Compilation album by Loretta Lynn
- Released: June 10, 1968
- Recorded: September 9, 1961–January 18, 1967
- Studio: Bradley Studios, Nashville, Tennessee; Columbia, Nashville, Tennessee; Bradley's Barn, Mt. Juliet, Tennessee;
- Genre: Country
- Length: 26:06
- Label: Decca
- Producer: Owen Bradley

Loretta Lynn chronology
| Here's Loretta Lynn (1968) | Loretta Lynn's Greatest Hits (1968) | Your Squaw Is on the Warpath (1969) |

= Loretta Lynn's Greatest Hits =

Loretta Lynn's Greatest Hits is a compilation album by American country music singer-songwriter Loretta Lynn.
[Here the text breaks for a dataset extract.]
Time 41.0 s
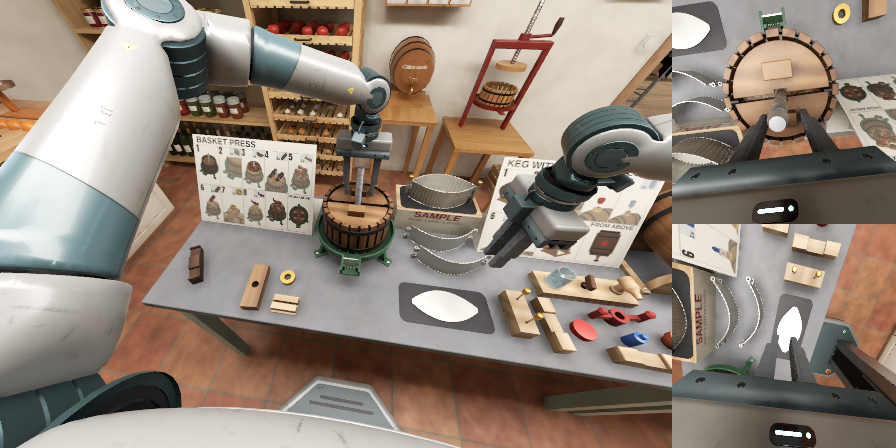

It was released on June 10, 1968, by Decca Records. The album is made up of Lynn's biggest hits from 1962 to 1967.

==Critical reception==

The review in the June 22, 1968 issue of Billboard said, "A powerful package. Contains the biggest hits of this great artist. Included are "Don't Come Home a Drinkin'", "Dear Uncle Sam", "You Ain't Woman Enough" and others. Will move right up the charts."
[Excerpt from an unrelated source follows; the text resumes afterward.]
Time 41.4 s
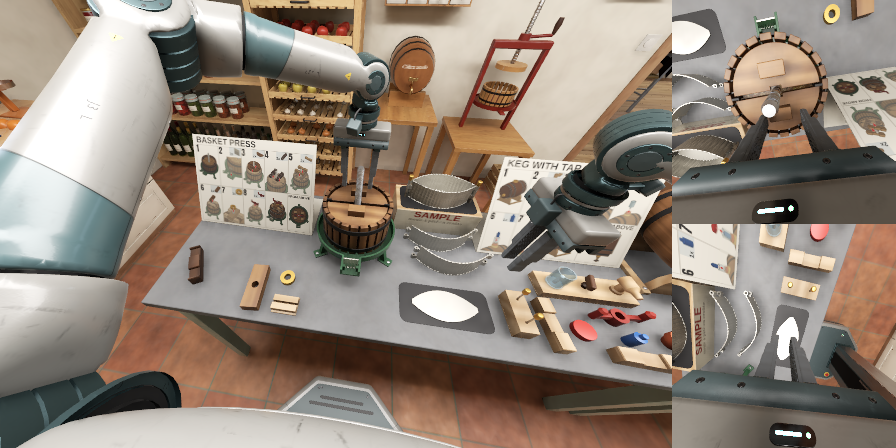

Cashbox also published a review in the June 22 issue. The review said, "From a purely commercial standpoint, this collection of Loretta Lynn giants is destined for a powerhouse reaction from consumers. From the beginning of it all, "Success", to one of her more recent biggies, "If You're Not Gone Too Long", Loretta sings up her usual hurricane, and outdoes herself on a couple of monsters called "You Ain't Woman Enough" and "Don't Come Home a Drinkin'". This one may go through the roof."

Professional ratings
Review scores
| Source | Rating |
| AllMusic | Star |

== Commercial performance ==
The album peaked at No. 6 on the US Billboard Hot Country LP's chart. The album became Lynn's second album to receive a Gold certification by the RIAA, which is awarded to an album that has sold 500,000 copies or more.

== Track listing ==

Side one
| No. | Title | Writer(s) | Recording date | Length |
|---|---|---|---|---|
| 1. | "Don't Come Home a Drinkin' (With Lovin' on Your Mind)" | Loretta Lynn; Peggy Sue Wells; | October 5, 1966 | 2:05 |
| 2. | "Before I'm Over You" | Betty Sue Perry | February 5, 1962 | 2:30 |
| 3. | "If You're Not Gone Too Long" | Wanda Ballman | January 18, 1967 | 2:36 |
| 4. | "Dear Uncle Sam" | Lynn | November 15, 1965 | 2:24 |
| 5. | "The Other Woman" | Perry | January 9, 1963 | 2:26 |
| 6. | "Wine, Women and Song" | Perry | February 26, 1964 | 2:02 |

Side two
| No. | Title | Writer(s) | Recording date | Length |
|---|---|---|---|---|
| 1. | "You Ain't Woman Enough" | Lynn | November 15, 1965 | 2:11 |
| 2. | "Blue Kentucky Girl" | Johnny Mullins | October 14, 1964 | 2:27 |
| 3. | "Success" | Mullins | September 8, 1961 | 2:36 |
| 4. | "The Home You're Tearin' Down" | Perry | March 4, 1965 | 2:44 |
| 5. | "Happy Birthday" | Ron Kitson | October 14, 1964 | 2:03 |

==Personnel==
Adapted from the album liner notes and Decca recording session records.
- Willie Ackerman – drums
- Harold Bradley – electric guitar, electric bass guitar
- Owen Bradley – producer
- David Briggs – piano
- Cecil Brower – fiddle
- Hal Buksbaum – photography
- Floyd Cramer – piano
- Ray Edenton – acoustic guitar
- Buddy Harman – drums
- Don Helms – steel guitar
- Junior Huskey – bass
- Tommy Jackson – fiddle
- The Jordanaires – background vocals
- Jerry Kennedy – guitar
- Loretta Lynn – lead vocals
- Grady Martin – guitar, lead electric guitar
- Bob Moore – bass
- Harold Morrison – guitar
- Wayne Moss – guitar, electric guitar
- Jack Pruett – electric guitar
- Hal Rugg – steel guitar
- Johnny Russell – guitar
- Teddy Wilburn – guitar, liner notes
- Joe Zinkan – bass

== Charts ==

| Chart (1968) | Peak position |
|---|---|
| US Hot Country Albums (Billboard) | 6 |

== Certifications==

| Region | Certification | Certified units/sales |
| United States (RIAA) | Gold | 500,000^{^} |
^{^} Shipments figures based on certification alone.